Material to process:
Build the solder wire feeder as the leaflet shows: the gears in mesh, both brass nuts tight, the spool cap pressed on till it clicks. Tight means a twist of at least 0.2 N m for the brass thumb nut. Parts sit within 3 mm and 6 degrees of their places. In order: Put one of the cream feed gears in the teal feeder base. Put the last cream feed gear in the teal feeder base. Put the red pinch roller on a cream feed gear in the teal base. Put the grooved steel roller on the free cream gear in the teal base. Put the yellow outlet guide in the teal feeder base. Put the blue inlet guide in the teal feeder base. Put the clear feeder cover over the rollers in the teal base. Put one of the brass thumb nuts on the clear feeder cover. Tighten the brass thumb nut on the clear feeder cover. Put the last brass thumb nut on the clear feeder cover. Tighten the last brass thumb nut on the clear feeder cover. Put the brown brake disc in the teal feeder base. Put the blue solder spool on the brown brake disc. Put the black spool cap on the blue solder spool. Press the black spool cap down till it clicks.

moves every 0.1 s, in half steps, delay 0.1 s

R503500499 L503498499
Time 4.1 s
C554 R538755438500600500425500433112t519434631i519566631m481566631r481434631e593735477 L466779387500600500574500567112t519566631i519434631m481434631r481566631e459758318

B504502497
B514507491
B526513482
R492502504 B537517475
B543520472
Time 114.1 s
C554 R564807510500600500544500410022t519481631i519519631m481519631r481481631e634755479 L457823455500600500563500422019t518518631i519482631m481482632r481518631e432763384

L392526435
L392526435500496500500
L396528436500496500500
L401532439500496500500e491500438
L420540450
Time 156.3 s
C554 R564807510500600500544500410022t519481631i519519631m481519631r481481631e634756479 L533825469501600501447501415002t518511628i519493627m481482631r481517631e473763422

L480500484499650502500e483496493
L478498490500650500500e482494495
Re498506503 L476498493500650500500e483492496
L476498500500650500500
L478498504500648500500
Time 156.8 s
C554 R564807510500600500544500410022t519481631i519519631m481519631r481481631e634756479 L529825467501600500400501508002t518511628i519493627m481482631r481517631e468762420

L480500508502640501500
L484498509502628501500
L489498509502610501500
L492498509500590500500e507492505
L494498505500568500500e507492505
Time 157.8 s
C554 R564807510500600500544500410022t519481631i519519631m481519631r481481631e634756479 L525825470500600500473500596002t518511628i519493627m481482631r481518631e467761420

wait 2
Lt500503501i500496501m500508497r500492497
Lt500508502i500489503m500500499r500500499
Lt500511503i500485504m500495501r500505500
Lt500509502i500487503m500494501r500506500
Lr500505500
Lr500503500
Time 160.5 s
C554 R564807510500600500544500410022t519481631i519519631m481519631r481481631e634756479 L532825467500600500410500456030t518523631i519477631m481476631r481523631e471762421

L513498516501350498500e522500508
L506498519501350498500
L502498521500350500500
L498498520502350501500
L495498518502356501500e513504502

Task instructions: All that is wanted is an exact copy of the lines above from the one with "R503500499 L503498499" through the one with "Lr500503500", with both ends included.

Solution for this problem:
R503500499 L503498499
Time 4.1 s
C554 R538755438500600500425500433112t519434631i519566631m481566631r481434631e593735477 L466779387500600500574500567112t519566631i519434631m481434631r481566631e459758318

B504502497
B514507491
B526513482
R492502504 B537517475
B543520472
Time 114.1 s
C554 R564807510500600500544500410022t519481631i519519631m481519631r481481631e634755479 L457823455500600500563500422019t518518631i519482631m481482632r481518631e432763384

L392526435
L392526435500496500500
L396528436500496500500
L401532439500496500500e491500438
L420540450
Time 156.3 s
C554 R564807510500600500544500410022t519481631i519519631m481519631r481481631e634756479 L533825469501600501447501415002t518511628i519493627m481482631r481517631e473763422

L480500484499650502500e483496493
L478498490500650500500e482494495
Re498506503 L476498493500650500500e483492496
L476498500500650500500
L478498504500648500500
Time 156.8 s
C554 R564807510500600500544500410022t519481631i519519631m481519631r481481631e634756479 L529825467501600500400501508002t518511628i519493627m481482631r481517631e468762420

L480500508502640501500
L484498509502628501500
L489498509502610501500
L492498509500590500500e507492505
L494498505500568500500e507492505
Time 157.8 s
C554 R564807510500600500544500410022t519481631i519519631m481519631r481481631e634756479 L525825470500600500473500596002t518511628i519493627m481482631r481518631e467761420

wait 2
Lt500503501i500496501m500508497r500492497
Lt500508502i500489503m500500499r500500499
Lt500511503i500485504m500495501r500505500
Lt500509502i500487503m500494501r500506500
Lr500505500
Lr500503500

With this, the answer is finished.